The hapless Addington resigned the following day. The King sent for Pitt and it seemed at last that a coalition government, a ministry of all the talents, was to be formed under Britain’s most resolute political leader. A ‘large comprehensive administration’ was drawn up which would include Fox and Fitzwilliam, as well as Grenville as Lord President of the Council and Grey as secretary of war. But inexplicably Pitt, although he held a strong hand and should have been able to dictate to the erratic old King, hinted that he would not insist on Fox and Grenville, whom the monarch detested, joining the government. He suggested that the King should ‘understand distinctly that if after considering the subject, he resolved to exclude the friends both of Mr Fox and Lord Grenville, but wished to call upon me to form a government without them, I should be ready to do so, as well as I could, from among my own immediate friends, united with the most capable and unexceptionable persons of the present Government; but of course excluding many of them, and above all, Addington himself, and Lord St Vincent.’
Thus Pitt, no longer himself the bold figure of old and visibly ailing, gave the sometimes mad King latitude to dictate the shape of his ministry: and he biliously refused to admit Fox, saying he would prefer civil war. Grenville, now in honour bound to his fellow Whig, Fox, refused to join in sympathy. Pitt was bitter towards his cousin: ‘I will teach that proud man that in the service and with the confidence of the King I can do without him, though I think my health such that it may cost me my life.’ He was deprived not only of Britain’s greatest orator but of his invaluable foreign secretary and closest counsel in government at the time when Britain most needed both.
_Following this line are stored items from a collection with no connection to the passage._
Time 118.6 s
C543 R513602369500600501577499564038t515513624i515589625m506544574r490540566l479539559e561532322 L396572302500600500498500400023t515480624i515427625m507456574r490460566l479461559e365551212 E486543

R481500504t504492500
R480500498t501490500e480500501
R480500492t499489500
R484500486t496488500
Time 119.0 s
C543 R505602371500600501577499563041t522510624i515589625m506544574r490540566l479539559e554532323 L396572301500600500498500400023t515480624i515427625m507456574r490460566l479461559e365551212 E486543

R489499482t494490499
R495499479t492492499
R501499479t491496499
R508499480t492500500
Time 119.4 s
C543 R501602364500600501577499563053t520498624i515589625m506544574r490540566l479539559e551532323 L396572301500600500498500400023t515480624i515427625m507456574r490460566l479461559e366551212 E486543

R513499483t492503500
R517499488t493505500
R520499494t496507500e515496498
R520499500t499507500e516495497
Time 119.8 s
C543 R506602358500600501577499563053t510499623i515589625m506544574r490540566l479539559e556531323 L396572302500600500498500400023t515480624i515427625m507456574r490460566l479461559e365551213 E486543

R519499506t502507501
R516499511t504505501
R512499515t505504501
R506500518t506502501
The new cabinet was so weak, apart from Canning and Castlereagh, that it was dubbed ‘the administration of William and Pitt’. Pitt resumed the office of prime minister on the same day, 18 May 1804, that Napoleon was proclaimed Emperor. The scene was thus set for a duel to the death between the staunchest opponent of revolutionary France and the new dictator that had throttled the Revolution and channelled its energies into French overseas expansion.